En los pocos días transcurridos desde su regreso a Florencia, se enteró de cómo Soderini tenía excelentes motivos para estar satisfecho de sí mismo: por mediación de su embajador ambulante, Niccolo Machiavello, Florencia había concertado una serie de tratados de amistad que permitirían a la ciudad-estado vivir en paz y prosperar.

—Todas las informaciones que recibimos de Bolonia y del Vaticano nos dicen que el Papa está encantado… —dijo a Miguel Ángel.


Gonfaloniere
, los cinco años que pasé esculpiendo el David, la
Madonna
para Brujas y los medallones fueron los más felices de mi vida. Sólo ansío una cosa: volver a esculpir mármol.

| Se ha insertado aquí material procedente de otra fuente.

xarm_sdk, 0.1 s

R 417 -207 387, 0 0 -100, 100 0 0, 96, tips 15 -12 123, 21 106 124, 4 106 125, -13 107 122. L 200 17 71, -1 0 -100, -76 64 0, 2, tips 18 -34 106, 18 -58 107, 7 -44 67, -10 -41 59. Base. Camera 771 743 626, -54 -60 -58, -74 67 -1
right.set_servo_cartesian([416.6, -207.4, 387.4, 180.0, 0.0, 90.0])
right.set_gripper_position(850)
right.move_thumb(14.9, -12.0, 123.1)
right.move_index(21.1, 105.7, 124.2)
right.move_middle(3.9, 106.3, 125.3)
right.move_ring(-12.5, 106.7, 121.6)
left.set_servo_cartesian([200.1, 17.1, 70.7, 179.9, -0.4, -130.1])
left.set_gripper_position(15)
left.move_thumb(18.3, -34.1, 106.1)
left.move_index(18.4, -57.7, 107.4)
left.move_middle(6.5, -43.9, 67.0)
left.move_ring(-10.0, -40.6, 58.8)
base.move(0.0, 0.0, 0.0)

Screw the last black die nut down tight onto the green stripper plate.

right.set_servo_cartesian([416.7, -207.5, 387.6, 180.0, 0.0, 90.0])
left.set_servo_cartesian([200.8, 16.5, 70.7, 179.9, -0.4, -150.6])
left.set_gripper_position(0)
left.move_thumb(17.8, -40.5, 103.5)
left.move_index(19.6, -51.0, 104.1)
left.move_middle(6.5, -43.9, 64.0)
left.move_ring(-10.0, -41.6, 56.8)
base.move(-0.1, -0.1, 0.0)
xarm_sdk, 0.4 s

—La Signoria sabe expresar su gratitud. Se me ha autorizado a ofrecerle un encargo hermoso: un gigantesco Hércules, que haga juego con su David. Con una de esas figuras a cada lado de la portada principal del Palazzo della Signoria, la nuestra será la entrada al edificio de gobierno más noble del mundo.

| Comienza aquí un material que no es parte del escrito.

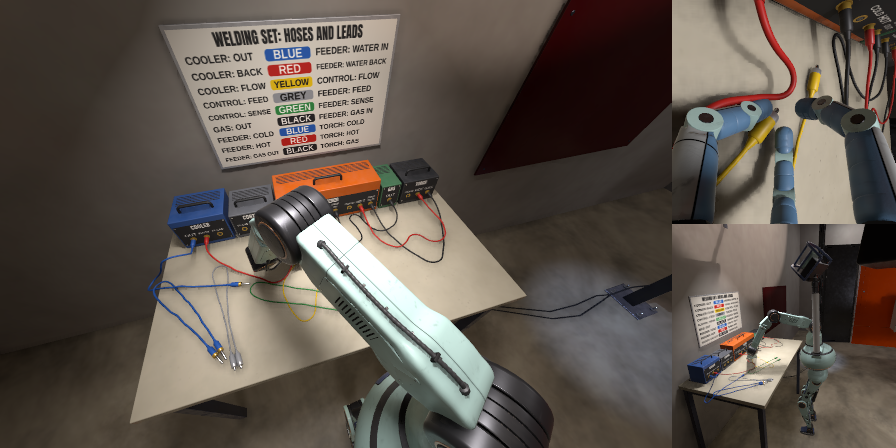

Miguel Ángel no pudo responder, porque se le había hecho un nudo en la garganta. ¡Un gigantesco Hércules! Aquello representaba todo cuanto tenía de más potente y hermoso la cultura clásica de Grecia. Se le brindaba la oportunidad de establecer el eslabón que uniría a Pericles y Lorenzo de Medici, a la vez que avanzar en sus primitivos experimentos con una estatua de Hércules. Temblaba de emoción.

—¿Podría conseguir que se me devolviese mi casa y mi taller para esculpir esa estatua? —preguntó.

—Ahora está alquilada, pero el contrato expira pronto. Le cobraré ocho florines mensuales de alquiler. Cuando comience a esculpir los apóstoles, la casa será suya otra vez.

—En ella viviré y esculpiré el resto de mi vida. ¡Que Dios oiga estas palabras mías!